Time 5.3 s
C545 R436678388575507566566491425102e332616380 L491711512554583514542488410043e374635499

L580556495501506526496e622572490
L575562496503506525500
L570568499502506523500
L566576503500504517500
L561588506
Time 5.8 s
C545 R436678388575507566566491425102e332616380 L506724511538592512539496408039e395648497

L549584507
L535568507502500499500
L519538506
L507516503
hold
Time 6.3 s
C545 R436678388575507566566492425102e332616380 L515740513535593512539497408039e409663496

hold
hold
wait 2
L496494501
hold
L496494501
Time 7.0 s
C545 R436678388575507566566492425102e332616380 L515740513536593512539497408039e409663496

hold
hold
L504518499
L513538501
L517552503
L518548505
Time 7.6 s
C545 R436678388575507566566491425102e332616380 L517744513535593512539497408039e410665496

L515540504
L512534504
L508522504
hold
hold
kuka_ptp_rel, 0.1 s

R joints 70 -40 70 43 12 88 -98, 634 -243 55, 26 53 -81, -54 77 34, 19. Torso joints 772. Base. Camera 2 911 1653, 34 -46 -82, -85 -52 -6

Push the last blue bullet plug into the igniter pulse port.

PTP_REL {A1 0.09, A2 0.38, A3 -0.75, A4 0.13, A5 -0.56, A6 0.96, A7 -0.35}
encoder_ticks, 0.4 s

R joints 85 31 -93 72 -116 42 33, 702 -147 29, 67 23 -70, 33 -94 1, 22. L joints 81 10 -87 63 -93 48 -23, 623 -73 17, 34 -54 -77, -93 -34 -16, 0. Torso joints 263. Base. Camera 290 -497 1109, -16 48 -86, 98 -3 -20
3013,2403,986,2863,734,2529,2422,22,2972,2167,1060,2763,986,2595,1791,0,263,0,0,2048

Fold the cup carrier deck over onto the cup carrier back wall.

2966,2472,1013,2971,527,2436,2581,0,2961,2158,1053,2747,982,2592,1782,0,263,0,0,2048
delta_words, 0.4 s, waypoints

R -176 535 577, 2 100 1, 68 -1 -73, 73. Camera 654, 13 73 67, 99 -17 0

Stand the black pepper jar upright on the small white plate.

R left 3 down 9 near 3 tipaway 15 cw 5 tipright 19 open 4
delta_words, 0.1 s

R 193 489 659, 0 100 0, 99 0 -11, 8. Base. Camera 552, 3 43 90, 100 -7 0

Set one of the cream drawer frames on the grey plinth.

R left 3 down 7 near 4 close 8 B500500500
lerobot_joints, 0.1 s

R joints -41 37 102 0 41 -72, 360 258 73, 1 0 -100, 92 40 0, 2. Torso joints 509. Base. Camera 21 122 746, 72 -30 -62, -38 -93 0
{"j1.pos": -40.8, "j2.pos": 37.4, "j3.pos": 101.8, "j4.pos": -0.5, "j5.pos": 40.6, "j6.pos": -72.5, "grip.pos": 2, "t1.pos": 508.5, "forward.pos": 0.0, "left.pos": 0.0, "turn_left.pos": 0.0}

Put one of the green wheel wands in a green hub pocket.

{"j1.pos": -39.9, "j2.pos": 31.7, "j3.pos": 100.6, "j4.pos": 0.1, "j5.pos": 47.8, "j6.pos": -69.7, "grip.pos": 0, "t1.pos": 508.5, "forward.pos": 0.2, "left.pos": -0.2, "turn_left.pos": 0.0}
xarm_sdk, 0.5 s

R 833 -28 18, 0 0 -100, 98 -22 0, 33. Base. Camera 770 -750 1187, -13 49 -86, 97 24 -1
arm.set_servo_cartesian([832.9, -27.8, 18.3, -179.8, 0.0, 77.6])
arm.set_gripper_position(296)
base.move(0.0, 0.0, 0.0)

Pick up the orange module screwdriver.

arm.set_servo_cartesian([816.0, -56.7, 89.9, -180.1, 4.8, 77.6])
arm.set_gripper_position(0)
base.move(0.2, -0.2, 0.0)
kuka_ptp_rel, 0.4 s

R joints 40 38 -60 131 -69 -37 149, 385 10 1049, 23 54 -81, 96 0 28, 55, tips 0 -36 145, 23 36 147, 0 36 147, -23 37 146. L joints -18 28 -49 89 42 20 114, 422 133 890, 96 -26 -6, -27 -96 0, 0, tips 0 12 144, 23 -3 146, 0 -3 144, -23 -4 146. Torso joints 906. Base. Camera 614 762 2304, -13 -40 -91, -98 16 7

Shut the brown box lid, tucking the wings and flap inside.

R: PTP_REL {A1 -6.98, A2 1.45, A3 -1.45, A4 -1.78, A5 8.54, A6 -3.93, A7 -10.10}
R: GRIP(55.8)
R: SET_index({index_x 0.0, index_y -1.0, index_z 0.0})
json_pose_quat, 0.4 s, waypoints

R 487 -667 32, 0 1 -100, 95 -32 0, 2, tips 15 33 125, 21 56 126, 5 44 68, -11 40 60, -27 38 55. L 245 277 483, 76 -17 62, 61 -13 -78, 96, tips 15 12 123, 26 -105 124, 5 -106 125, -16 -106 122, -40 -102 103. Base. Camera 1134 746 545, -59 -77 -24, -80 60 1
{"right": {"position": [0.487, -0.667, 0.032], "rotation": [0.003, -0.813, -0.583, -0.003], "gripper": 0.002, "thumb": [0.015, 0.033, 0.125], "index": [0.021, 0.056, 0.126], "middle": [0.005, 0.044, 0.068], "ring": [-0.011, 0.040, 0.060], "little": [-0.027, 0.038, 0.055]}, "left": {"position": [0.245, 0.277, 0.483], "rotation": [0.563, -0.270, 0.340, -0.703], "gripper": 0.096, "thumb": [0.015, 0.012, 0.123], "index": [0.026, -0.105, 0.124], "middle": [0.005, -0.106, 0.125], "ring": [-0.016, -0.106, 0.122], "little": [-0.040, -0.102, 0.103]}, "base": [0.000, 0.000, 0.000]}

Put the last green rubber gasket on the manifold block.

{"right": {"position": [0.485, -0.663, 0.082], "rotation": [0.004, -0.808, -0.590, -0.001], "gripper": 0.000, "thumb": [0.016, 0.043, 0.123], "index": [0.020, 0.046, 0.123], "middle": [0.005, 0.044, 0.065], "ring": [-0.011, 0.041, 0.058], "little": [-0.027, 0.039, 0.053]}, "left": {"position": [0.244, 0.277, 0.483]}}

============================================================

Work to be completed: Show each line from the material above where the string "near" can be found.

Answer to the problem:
R left 3 down 9 near 3 tipaway 15 cw 5 tipright 19 open 4
R left 3 down 7 near 4 close 8 B500500500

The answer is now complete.